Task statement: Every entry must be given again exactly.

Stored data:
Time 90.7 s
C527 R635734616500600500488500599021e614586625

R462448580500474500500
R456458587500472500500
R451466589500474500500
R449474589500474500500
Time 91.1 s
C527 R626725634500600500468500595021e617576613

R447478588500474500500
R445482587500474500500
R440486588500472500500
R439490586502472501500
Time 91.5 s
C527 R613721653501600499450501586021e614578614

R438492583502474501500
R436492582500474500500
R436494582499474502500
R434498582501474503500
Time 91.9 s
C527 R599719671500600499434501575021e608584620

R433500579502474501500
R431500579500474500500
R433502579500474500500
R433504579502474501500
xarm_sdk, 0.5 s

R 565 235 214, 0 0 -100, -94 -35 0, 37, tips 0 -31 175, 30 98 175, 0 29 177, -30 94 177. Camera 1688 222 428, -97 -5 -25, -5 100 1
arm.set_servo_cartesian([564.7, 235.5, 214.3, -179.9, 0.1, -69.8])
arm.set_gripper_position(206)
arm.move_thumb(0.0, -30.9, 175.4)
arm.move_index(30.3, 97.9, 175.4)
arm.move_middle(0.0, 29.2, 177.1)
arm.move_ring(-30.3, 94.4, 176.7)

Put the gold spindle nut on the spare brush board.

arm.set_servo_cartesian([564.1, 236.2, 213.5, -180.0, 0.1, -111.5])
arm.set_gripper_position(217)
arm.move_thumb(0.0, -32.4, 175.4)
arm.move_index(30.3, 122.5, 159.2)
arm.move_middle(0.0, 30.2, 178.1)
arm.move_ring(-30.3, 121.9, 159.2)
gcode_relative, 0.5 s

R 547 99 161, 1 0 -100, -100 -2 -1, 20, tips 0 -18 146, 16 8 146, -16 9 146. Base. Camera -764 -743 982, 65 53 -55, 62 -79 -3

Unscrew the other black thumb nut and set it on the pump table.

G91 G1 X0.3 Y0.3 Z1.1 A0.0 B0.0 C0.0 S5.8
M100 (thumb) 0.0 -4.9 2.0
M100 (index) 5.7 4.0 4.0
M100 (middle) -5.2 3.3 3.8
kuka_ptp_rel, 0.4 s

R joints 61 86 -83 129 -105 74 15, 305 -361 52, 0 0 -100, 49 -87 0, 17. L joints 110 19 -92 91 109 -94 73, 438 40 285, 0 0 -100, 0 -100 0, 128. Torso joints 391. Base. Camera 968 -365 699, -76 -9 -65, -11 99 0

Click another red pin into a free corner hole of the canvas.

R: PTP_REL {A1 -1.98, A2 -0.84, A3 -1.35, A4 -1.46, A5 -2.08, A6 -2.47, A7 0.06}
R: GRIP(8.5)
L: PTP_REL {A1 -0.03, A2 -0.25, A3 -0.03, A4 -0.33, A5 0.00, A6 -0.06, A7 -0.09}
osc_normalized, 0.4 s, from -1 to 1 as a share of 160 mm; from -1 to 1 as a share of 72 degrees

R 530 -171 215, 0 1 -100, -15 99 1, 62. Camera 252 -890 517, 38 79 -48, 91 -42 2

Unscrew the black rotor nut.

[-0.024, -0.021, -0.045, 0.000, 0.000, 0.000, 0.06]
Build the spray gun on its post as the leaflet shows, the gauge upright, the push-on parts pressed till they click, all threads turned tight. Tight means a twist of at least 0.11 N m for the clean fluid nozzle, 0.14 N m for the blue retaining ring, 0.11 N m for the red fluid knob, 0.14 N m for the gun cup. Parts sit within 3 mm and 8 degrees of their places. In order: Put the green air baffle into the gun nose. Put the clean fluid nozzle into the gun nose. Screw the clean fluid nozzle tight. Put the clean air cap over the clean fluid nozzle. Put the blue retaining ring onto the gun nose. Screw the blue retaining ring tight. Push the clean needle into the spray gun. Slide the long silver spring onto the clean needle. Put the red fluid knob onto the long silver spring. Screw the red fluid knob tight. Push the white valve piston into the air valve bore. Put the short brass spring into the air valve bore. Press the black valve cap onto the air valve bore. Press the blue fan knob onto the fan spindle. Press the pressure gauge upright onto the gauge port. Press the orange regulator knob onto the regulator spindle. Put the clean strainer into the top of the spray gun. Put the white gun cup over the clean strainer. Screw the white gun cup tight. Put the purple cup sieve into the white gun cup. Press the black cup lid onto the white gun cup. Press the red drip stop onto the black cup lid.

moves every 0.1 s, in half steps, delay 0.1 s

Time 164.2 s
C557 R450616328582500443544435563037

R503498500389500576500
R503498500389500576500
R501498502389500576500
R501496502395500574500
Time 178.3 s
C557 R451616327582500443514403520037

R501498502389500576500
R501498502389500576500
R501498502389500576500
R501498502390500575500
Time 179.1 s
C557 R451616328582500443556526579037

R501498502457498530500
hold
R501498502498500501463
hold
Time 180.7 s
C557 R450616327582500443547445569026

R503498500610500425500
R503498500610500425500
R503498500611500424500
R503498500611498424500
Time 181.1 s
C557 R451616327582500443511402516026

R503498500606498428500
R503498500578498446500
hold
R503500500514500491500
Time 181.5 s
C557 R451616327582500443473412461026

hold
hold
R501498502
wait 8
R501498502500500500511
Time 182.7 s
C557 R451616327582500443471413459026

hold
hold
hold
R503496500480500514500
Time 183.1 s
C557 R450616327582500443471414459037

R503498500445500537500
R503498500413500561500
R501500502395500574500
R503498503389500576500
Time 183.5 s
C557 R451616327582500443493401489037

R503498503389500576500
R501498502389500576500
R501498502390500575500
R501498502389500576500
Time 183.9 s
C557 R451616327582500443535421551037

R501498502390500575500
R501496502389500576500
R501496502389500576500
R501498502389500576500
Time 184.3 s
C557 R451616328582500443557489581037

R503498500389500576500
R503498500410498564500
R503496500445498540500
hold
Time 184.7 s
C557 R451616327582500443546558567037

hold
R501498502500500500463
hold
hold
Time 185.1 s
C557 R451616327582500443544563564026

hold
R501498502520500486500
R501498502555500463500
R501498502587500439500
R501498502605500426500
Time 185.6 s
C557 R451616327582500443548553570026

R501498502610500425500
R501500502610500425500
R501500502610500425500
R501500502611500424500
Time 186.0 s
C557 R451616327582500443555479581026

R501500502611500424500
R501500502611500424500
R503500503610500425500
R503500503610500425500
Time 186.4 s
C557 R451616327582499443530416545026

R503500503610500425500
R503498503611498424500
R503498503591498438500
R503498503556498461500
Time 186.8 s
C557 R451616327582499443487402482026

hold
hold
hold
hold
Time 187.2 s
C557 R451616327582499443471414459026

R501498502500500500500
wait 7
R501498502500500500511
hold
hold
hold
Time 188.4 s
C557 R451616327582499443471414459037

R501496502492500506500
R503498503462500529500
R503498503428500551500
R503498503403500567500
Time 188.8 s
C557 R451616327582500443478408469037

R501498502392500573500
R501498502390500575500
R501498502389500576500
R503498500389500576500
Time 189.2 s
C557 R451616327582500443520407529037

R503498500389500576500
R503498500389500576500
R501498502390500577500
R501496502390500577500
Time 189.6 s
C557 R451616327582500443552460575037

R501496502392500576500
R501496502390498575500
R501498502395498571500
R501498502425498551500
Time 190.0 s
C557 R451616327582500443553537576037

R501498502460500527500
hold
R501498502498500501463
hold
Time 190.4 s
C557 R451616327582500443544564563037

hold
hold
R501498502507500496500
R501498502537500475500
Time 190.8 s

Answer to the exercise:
Time 90.7 s
C527 R635734616500600500488500599021e614586625

R462448580500474500500
R456458587500472500500
R451466589500474500500
R449474589500474500500
Time 91.1 s
C527 R626725634500600500468500595021e617576613

R447478588500474500500
R445482587500474500500
R440486588500472500500
R439490586502472501500
Time 91.5 s
C527 R613721653501600499450501586021e614578614

R438492583502474501500
R436492582500474500500
R436494582499474502500
R434498582501474503500
Time 91.9 s
C527 R599719671500600499434501575021e608584620

R433500579502474501500
R431500579500474500500
R433502579500474500500
R433504579502474501500
xarm_sdk, 0.5 s

R 565 235 214, 0 0 -100, -94 -35 0, 37, tips 0 -31 175, 30 98 175, 0 29 177, -30 94 177. Camera 1688 222 428, -97 -5 -25, -5 100 1
arm.set_servo_cartesian([564.7, 235.5, 214.3, -179.9, 0.1, -69.8])
arm.set_gripper_position(206)
arm.move_thumb(0.0, -30.9, 175.4)
arm.move_index(30.3, 97.9, 175.4)
arm.move_middle(0.0, 29.2, 177.1)
arm.move_ring(-30.3, 94.4, 176.7)

Put the gold spindle nut on the spare brush board.

arm.set_servo_cartesian([564.1, 236.2, 213.5, -180.0, 0.1, -111.5])
arm.set_gripper_position(217)
arm.move_thumb(0.0, -32.4, 175.4)
arm.move_index(30.3, 122.5, 159.2)
arm.move_middle(0.0, 30.2, 178.1)
arm.move_ring(-30.3, 121.9, 159.2)
gcode_relative, 0.5 s

R 547 99 161, 1 0 -100, -100 -2 -1, 20, tips 0 -18 146, 16 8 146, -16 9 146. Base. Camera -764 -743 982, 65 53 -55, 62 -79 -3

Unscrew the other black thumb nut and set it on the pump table.

G91 G1 X0.3 Y0.3 Z1.1 A0.0 B0.0 C0.0 S5.8
M100 (thumb) 0.0 -4.9 2.0
M100 (index) 5.7 4.0 4.0
M100 (middle) -5.2 3.3 3.8
kuka_ptp_rel, 0.4 s

R joints 61 86 -83 129 -105 74 15, 305 -361 52, 0 0 -100, 49 -87 0, 17. L joints 110 19 -92 91 109 -94 73, 438 40 285, 0 0 -100, 0 -100 0, 128. Torso joints 391. Base. Camera 968 -365 699, -76 -9 -65, -11 99 0

Click another red pin into a free corner hole of the canvas.

R: PTP_REL {A1 -1.98, A2 -0.84, A3 -1.35, A4 -1.46, A5 -2.08, A6 -2.47, A7 0.06}
R: GRIP(8.5)
L: PTP_REL {A1 -0.03, A2 -0.25, A3 -0.03, A4 -0.33, A5 0.00, A6 -0.06, A7 -0.09}
osc_normalized, 0.4 s, from -1 to 1 as a share of 160 mm; from -1 to 1 as a share of 72 degrees

R 530 -171 215, 0 1 -100, -15 99 1, 62. Camera 252 -890 517, 38 79 -48, 91 -42 2

Unscrew the black rotor nut.

[-0.024, -0.021, -0.045, 0.000, 0.000, 0.000, 0.06]
Build the spray gun on its post as the leaflet shows, the gauge upright, the push-on parts pressed till they click, all threads turned tight. Tight means a twist of at least 0.11 N m for the clean fluid nozzle, 0.14 N m for the blue retaining ring, 0.11 N m for the red fluid knob, 0.14 N m for the gun cup. Parts sit within 3 mm and 8 degrees of their places. In order: Put the green air baffle into the gun nose. Put the clean fluid nozzle into the gun nose. Screw the clean fluid nozzle tight. Put the clean air cap over the clean fluid nozzle. Put the blue retaining ring onto the gun nose. Screw the blue retaining ring tight. Push the clean needle into the spray gun. Slide the long silver spring onto the clean needle. Put the red fluid knob onto the long silver spring. Screw the red fluid knob tight. Push the white valve piston into the air valve bore. Put the short brass spring into the air valve bore. Press the black valve cap onto the air valve bore. Press the blue fan knob onto the fan spindle. Press the pressure gauge upright onto the gauge port. Press the orange regulator knob onto the regulator spindle. Put the clean strainer into the top of the spray gun. Put the white gun cup over the clean strainer. Screw the white gun cup tight. Put the purple cup sieve into the white gun cup. Press the black cup lid onto the white gun cup. Press the red drip stop onto the black cup lid.

moves every 0.1 s, in half steps, delay 0.1 s

Time 164.2 s
C557 R450616328582500443544435563037

R503498500389500576500
R503498500389500576500
R501498502389500576500
R501496502395500574500
Time 178.3 s
C557 R451616327582500443514403520037

R501498502389500576500
R501498502389500576500
R501498502389500576500
R501498502390500575500
Time 179.1 s
C557 R451616328582500443556526579037

R501498502457498530500
hold
R501498502498500501463
hold
Time 180.7 s
C557 R450616327582500443547445569026

R503498500610500425500
R503498500610500425500
R503498500611500424500
R503498500611498424500
Time 181.1 s
C557 R451616327582500443511402516026

R503498500606498428500
R503498500578498446500
hold
R503500500514500491500
Time 181.5 s
C557 R451616327582500443473412461026

hold
hold
R501498502
wait 8
R501498502500500500511
Time 182.7 s
C557 R451616327582500443471413459026

hold
hold
hold
R503496500480500514500
Time 183.1 s
C557 R450616327582500443471414459037

R503498500445500537500
R503498500413500561500
R501500502395500574500
R503498503389500576500
Time 183.5 s
C557 R451616327582500443493401489037

R503498503389500576500
R501498502389500576500
R501498502390500575500
R501498502389500576500
Time 183.9 s
C557 R451616327582500443535421551037

R501498502390500575500
R501496502389500576500
R501496502389500576500
R501498502389500576500
Time 184.3 s
C557 R451616328582500443557489581037

R503498500389500576500
R503498500410498564500
R503496500445498540500
hold
Time 184.7 s
C557 R451616327582500443546558567037

hold
R501498502500500500463
hold
hold
Time 185.1 s
C557 R451616327582500443544563564026

hold
R501498502520500486500
R501498502555500463500
R501498502587500439500
R501498502605500426500
Time 185.6 s
C557 R451616327582500443548553570026

R501498502610500425500
R501500502610500425500
R501500502610500425500
R501500502611500424500
Time 186.0 s
C557 R451616327582500443555479581026

R501500502611500424500
R501500502611500424500
R503500503610500425500
R503500503610500425500
Time 186.4 s
C557 R451616327582499443530416545026

R503500503610500425500
R503498503611498424500
R503498503591498438500
R503498503556498461500
Time 186.8 s
C557 R451616327582499443487402482026

hold
hold
hold
hold
Time 187.2 s
C557 R451616327582499443471414459026

R501498502500500500500
wait 7
R501498502500500500511
hold
hold
hold
Time 188.4 s
C557 R451616327582499443471414459037

R501496502492500506500
R503498503462500529500
R503498503428500551500
R503498503403500567500
Time 188.8 s
C557 R451616327582500443478408469037

R501498502392500573500
R501498502390500575500
R501498502389500576500
R503498500389500576500
Time 189.2 s
C557 R451616327582500443520407529037

R503498500389500576500
R503498500389500576500
R501498502390500577500
R501496502390500577500
Time 189.6 s
C557 R451616327582500443552460575037

R501496502392500576500
R501496502390498575500
R501498502395498571500
R501498502425498551500
Time 190.0 s
C557 R451616327582500443553537576037

R501498502460500527500
hold
R501498502498500501463
hold
Time 190.4 s
C557 R451616327582500443544564563037

hold
hold
R501498502507500496500
R501498502537500475500
Time 190.8 s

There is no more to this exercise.